PHI 6698: Bioethics and Biotechnology

Instructor: Molly Gardner
This is a graduate seminar on issues in bioethics and biotechnology. We will consider a number of issues loosely organized around the themes of creating, extending, and ending lives. Such issues include abortion, assisted reproduction, reproductive cloning, human enhancement, life extension, euthanasia, and creating and killing nonhuman animals. We will contextualize these issues within a variety of philosophical frameworks including utilitarianism, deontology, and pluralistic accounts of right and wrong. We will also consider and evaluate certain patterns of reasoning that show up in many of these debates. Such patterns include slippery-slope arguments, appeals to a distinction between what is natural and what is artificial, and appeals to various formulations of what is often referred to as “the precautionary principle.”

Syllabus (PDF)

PHI 6934 Special Topics: Political and Economic Philosophy

Instructor: Jonathan Rick
Ours is an age in which, for the right price, almost anything can be bought and sold. It is an age where the mechanism of the Market reigns supreme in organizing the production and distribution of nearly everything we might value (and, indeed, also much of what we don’t). Ours is not merely a market economy but a market society: The principles of market exchange increasingly govern more and more of our social life, well beyond even the buying and selling of material goods.
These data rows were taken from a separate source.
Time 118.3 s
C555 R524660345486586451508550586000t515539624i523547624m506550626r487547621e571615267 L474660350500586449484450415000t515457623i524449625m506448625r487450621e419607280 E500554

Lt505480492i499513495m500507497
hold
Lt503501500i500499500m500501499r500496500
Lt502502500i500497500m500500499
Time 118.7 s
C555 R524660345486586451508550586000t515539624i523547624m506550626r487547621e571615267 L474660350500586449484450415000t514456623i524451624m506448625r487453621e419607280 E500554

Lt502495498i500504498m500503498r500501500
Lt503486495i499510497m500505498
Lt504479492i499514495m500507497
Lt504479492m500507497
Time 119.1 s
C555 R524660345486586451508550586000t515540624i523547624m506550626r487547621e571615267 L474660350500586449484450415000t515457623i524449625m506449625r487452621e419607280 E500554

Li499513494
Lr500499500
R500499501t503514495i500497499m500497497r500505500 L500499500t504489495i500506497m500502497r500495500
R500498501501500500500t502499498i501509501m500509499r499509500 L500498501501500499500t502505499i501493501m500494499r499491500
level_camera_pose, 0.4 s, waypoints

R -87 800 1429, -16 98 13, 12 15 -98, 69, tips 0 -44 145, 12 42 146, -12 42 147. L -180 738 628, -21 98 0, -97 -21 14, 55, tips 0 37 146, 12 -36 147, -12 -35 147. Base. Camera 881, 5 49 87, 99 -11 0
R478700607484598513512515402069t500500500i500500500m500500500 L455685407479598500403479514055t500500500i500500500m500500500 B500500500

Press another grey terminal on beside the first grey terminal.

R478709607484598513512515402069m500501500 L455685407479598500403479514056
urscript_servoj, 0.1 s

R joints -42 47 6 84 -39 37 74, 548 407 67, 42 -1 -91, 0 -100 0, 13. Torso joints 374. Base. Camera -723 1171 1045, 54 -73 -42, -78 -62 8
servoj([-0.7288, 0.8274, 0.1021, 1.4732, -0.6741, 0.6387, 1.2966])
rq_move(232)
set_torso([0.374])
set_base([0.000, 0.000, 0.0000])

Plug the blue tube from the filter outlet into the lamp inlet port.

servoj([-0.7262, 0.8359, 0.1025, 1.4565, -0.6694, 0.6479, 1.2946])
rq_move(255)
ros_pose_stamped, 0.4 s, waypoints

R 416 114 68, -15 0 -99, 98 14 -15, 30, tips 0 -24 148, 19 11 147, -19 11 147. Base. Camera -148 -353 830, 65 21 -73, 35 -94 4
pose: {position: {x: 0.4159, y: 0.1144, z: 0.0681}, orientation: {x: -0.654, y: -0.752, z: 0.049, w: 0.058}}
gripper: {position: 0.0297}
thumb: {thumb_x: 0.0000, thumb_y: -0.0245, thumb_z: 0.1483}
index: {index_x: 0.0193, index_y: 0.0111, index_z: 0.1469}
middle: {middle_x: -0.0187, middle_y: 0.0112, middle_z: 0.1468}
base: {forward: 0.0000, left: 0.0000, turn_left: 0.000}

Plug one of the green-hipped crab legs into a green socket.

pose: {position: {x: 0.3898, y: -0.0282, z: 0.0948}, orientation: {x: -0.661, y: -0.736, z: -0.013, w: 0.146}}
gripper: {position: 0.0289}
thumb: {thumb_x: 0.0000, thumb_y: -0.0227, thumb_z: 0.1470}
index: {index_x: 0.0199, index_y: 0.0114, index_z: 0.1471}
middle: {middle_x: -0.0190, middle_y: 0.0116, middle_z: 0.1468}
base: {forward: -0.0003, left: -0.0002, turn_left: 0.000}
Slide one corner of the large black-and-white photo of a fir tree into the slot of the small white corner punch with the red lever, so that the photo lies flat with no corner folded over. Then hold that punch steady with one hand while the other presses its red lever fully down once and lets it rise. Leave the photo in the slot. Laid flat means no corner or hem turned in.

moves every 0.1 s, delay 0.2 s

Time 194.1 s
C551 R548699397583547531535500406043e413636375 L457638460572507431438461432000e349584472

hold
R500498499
Living in a market society, like any society, has its benefits and burdens. The aim of this course is to interrogate the value of living life on the open market – or, put alternatively, life organized within the political economic framework of Capitalism. These will be our governing, guiding questions: What exactly is a market society or Capitalist Political Economy? What are its principled origins and moral psychological underpinnings (for this latter question, we will focus primarily on the moral ‘economy’ of esteem and its relation to self-interested motivation)? What are the moral successes and moral limitations of market capitalism? What alternatives are there to Market Capitalism? Our readings be primarily historical, focusing on the political economic writings of Jean-Jacques Rousseau, Adam Smith, and Karl Marx. Some contemporary sources will also be considered as well.